The AI’s constructivist approach also mirrors the best practices in instructional design, particularly for higher education and professional training. Rather than presenting static information, it guides learners through a structured analytical process, encouraging them to construct knowledge through case-based learning, collaborative discussions, and reflective analysis. This methodology aligns with how instructional designers build curricula that promote engagement and long-term knowledge retention. The Hanssen case study is an excellent example of this, as it allows learners to engage with real-world intelligence failures, analyze organizational dynamics, and reflect on ethical considerations—all of which contribute to a deeper understanding of the subject matter.

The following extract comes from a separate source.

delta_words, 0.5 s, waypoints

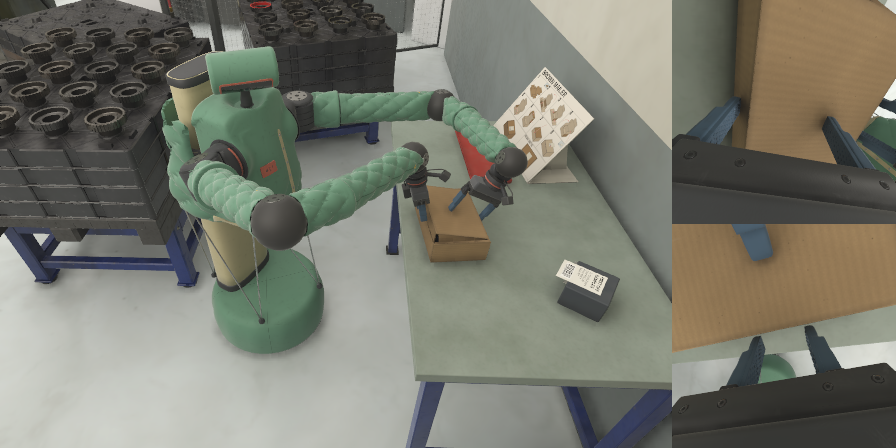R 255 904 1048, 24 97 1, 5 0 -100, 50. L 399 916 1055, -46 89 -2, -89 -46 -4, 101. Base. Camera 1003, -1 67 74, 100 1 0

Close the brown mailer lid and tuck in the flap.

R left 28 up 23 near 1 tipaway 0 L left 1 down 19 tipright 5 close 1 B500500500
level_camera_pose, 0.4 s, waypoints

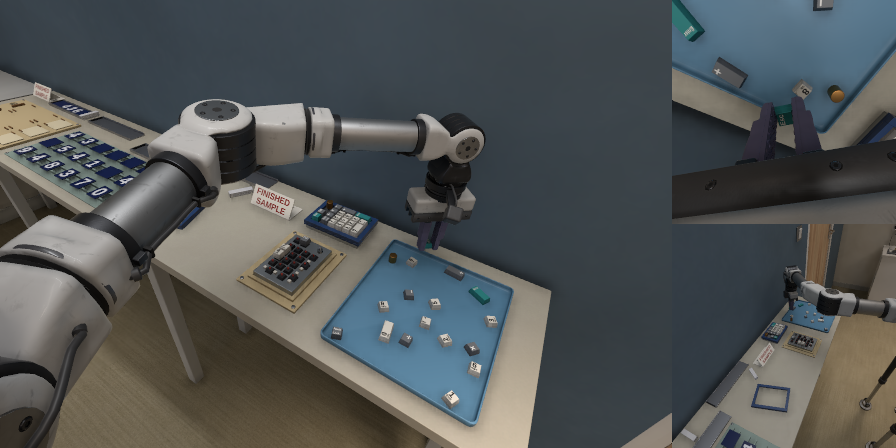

As AI continues to evolve, instructional designers will find themselves working alongside increasingly sophisticated models that do more than generate content; they will facilitate cognitive development, reinforce metacognition, and enhance the overall learning experience. This represents a paradigm shift in how AI is integrated into educational settings, moving away from automation and toward intelligent augmentation.
Practical Future Applications of AI in Instructional Design
The future of AI-assisted instructional design is not about overhauling existing learning management systems or requiring deep technical expertise. Instead, it lies in practical, achievable improvements that instructional designers can implement with ease. One major area of impact is better product design. AI can assist in refining instructional materials by ensuring clarity, alignment with learning objectives, and consistency in tone and difficulty level. This makes course development faster and more efficient while maintaining high educational standards.
Another tangible benefit is improved data analysis at the local level. AI can help instructional designers track learner performance trends, pinpoint areas where students struggle and suggest modifications to course materials in real time. Instead of relying on large-scale AI integrations, IDs can use AI-generated insights to make small, incremental improvements that lead to significant gains in learner engagement and comprehension. Additionally, AI can enhance microlearning by helping instructional designers create short, focused learning modules tailored to specific skill gaps. This ensures that learners receive just-in-time training that is both relevant and effective. For IDs working with limited resources, AI’s ability to assist in content repurposing—such as transforming lengthy text-based content into interactive exercises or video scripts—offers a major efficiency boost.
By focusing on these practical applications, instructional designers can harness AI’s growing cognitive capabilities without requiring extensive technical knowledge. Rather than reinventing their workflows, they can integrate AI as a powerful tool that enhances what they already do best: creating engaging, effective, and learner-centered educational experiences.